You’ve got questions … our expert has the answers. Submit your questions via e-mail to Jeremy White (firstname.lastname@example.org) — make sure to put “Ask Big Dave” in the subject line. We’ll pass the best questions on to Dave each month for his highly sought-after advice.
I’m confused on how to determine labor cost. What is the right way to compute it?
This is a tricky question. For years I simply took the word of my POS system. When I got a ‘snapshot’ Labor Cost Report, I saw how much money I had spent, to the minute, based on sales. This was displayed as Labor Cost Percent, as well as dollars.

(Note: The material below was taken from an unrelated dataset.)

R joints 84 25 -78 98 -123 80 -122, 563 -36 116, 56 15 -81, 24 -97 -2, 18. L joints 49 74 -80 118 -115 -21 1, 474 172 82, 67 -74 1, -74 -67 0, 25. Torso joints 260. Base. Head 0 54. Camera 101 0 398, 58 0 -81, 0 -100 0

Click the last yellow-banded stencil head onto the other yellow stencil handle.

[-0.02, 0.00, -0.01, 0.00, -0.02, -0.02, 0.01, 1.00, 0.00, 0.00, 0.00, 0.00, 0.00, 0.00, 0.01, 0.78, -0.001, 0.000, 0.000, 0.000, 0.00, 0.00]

According to the NRA, as well as my go-to accounting expert (CPA Jim Laube), labor is the sum of the following costs:
1. The gross wages and salaries paid to staff;
2. Employer’s contribution to unemployment, workers’ comp insurance and matching Social Security monies;
3. Any bonuses and spiffs given to employees;
4. Vacation pay;
5. Any other money paid to employees. These are referred to as soft costs and usually add 7 to 10 percent to labor cost percentage.

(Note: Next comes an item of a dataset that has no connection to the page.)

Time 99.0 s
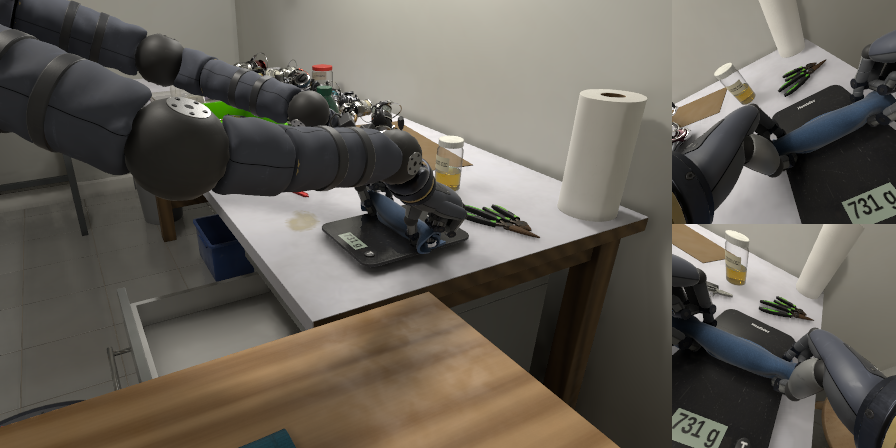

This dollar amount is divided into the gross sales, minus sales tax. So many operators count state sales tax as part of their sales. This can skew reports big time. Be sure to remove sales tax before any computations are made. u
Big Dave Ostrander owned a highly successful independent pizzeria before becoming a consultant, speaker and internationally sought-after trainer. He is a monthly contributor to Pizza Today.
Dave, when is it time to consider making my own dough balls? I’m currently buying frozen.

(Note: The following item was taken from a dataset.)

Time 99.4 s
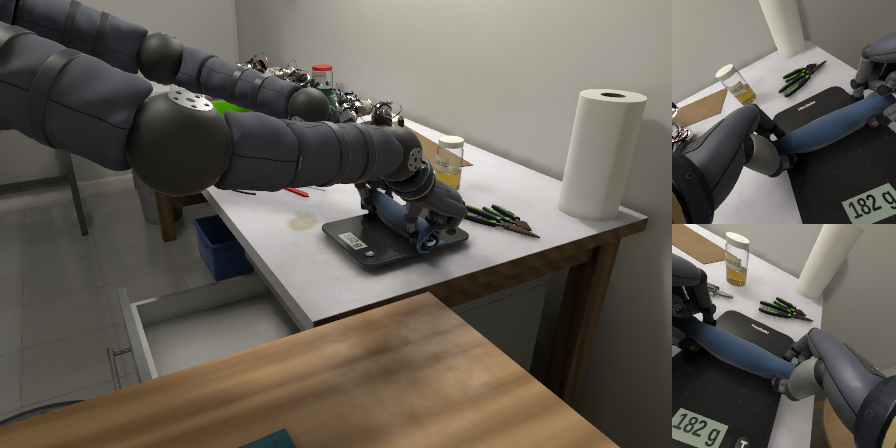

(Editor’s Note: we are not printing the operator’s name and location at the operator’s request.)
Hey, Anon! Here is my take: when you sell over 40 pies a day, make your own dough. A 25-pound bag of flour will yield approximately 40 dough balls. Dough should be made fresh
every day. Frozen dough balls cost about 4 cents an ounce to purchase. Fresh dough costs less than a penny and a half per ounce to make. If you use a 20-ounce dough ball, for instance, you would save more than 60 cents per pie by making your own. At 50 pies a day, the savings would be around $10,000 a year. Each batch will take 20 minutes of labor, but you won’t need those freezers anymore — and you’ll make a superior product at a fraction of the cost. This savings will more than pay for a mixer.
Making fresh dough is easy. Trust me, there is nothing to be afraid of. A scale for ingredients, a proven formula and a $6 thermometer will assure every batch is perfect. My recipe takes two days to develop flavor as it ferments under refrigeration. Then it lasts four more days before it over-proofs and ‘blows’.